Petite Maman (Mubi/PA)
Petite Maman (Mubi/PA)

Acclaimed French director Celine Sciamma has said she wanted to “abolish the hierarchy within the family” in her latest movie, which shows a mother and daughter at the same age.

Petite Maman is the follow-up to Sciamma’s 2019 film Portrait Of A Lady On Fire, which was nominated for a Bafta and a British Independent Film Award and was shortlisted for the Palme d’Or at the Cannes film festival, where it won best screenplay.

The film tells the story of little girl Nelly, who has just lost her grandmother and is helping her parents clean out her mother’s childhood home.

As she explores the house and the surrounding woods, she meets a girl of the same age who looks just like her and turns out to be her mother as a child.

Nelly and her mother are played by real-life twins Josephine and Gabrielle Sanz, and Sciamma told the PA news agency: “I wanted to abolish the hierarchy within the family, like I wanted to abolish the hierarchy between the artist and the muse in a way (in Portrait Of A Lady On Fire).

“It’s about equality between the mother and the daughter, because they are the same age, and that’s also why I picked sisters, and also sisters born on the same day, because I felt, ‘Oh, they’re going to be equal’.

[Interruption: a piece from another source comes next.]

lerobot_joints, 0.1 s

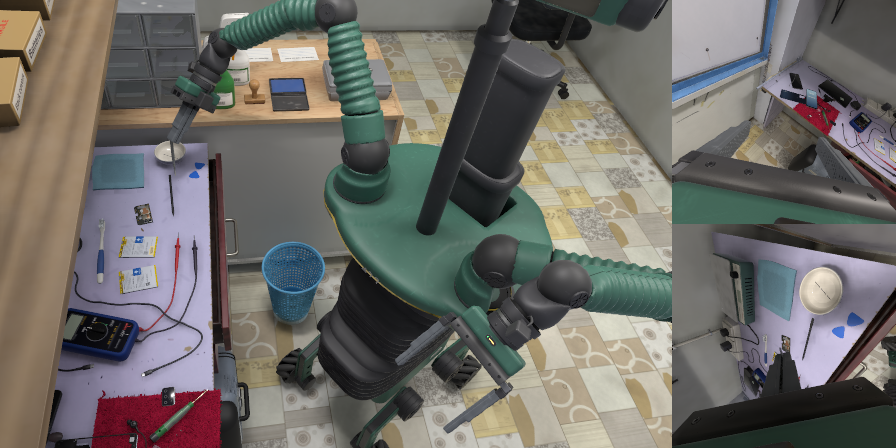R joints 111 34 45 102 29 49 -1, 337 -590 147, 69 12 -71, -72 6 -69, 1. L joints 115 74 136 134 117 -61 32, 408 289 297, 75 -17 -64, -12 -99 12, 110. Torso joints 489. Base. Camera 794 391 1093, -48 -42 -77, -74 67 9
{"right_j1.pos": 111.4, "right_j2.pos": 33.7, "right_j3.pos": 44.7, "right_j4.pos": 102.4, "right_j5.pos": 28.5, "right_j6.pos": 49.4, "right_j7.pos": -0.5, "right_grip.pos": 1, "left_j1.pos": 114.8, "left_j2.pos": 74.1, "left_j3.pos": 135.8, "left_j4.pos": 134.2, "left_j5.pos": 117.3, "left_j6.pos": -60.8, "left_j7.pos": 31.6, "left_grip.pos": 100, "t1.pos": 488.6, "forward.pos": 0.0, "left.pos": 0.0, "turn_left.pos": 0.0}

“And in your mind, it will be clear that they meet at the exact same moment in their life, which felt like this is the magic of casting, and the film is all about the basic tools of cinema.

“And I felt really connected to the women via years of cinema when I was doing this, they invented magic realism.

“This felt also like the celebration of some form of childhood, of cinema, and talking of representation, also of kids on screen, having the full range of character and full range of the individual – kids being serious, kids being comedic, seeing kids as they are.

“It’s also a tribute to what great individuals kids are and what great characters they are.”

She added: “It was a good surprise – and it was crafted to produce that, but it’s always a surprise when it works –  that a kid from the 50s and a kid from today can both connect to the film, as it is so timeless.

“Whatever your childhood was, even now the film is being released all over the world, you connect to it.

“I didn’t feel the film with a lot of background for that specific family, we don’t even know the name of the father, so it’s really minimalistic regarding the back story, and it’s designed that way so that you can fill it with your own backstory.

“A friend of mine said, ‘whenever I’m angry at my father and things aren’t good, I imagine myself building a treehouse with him as a kid and things are better’.

“That’s the best comment ever because cinema should be useful. Meaningful, but also useful.”

Petite Maman is out now in UK cinemas and will be available on Mubi on February 4.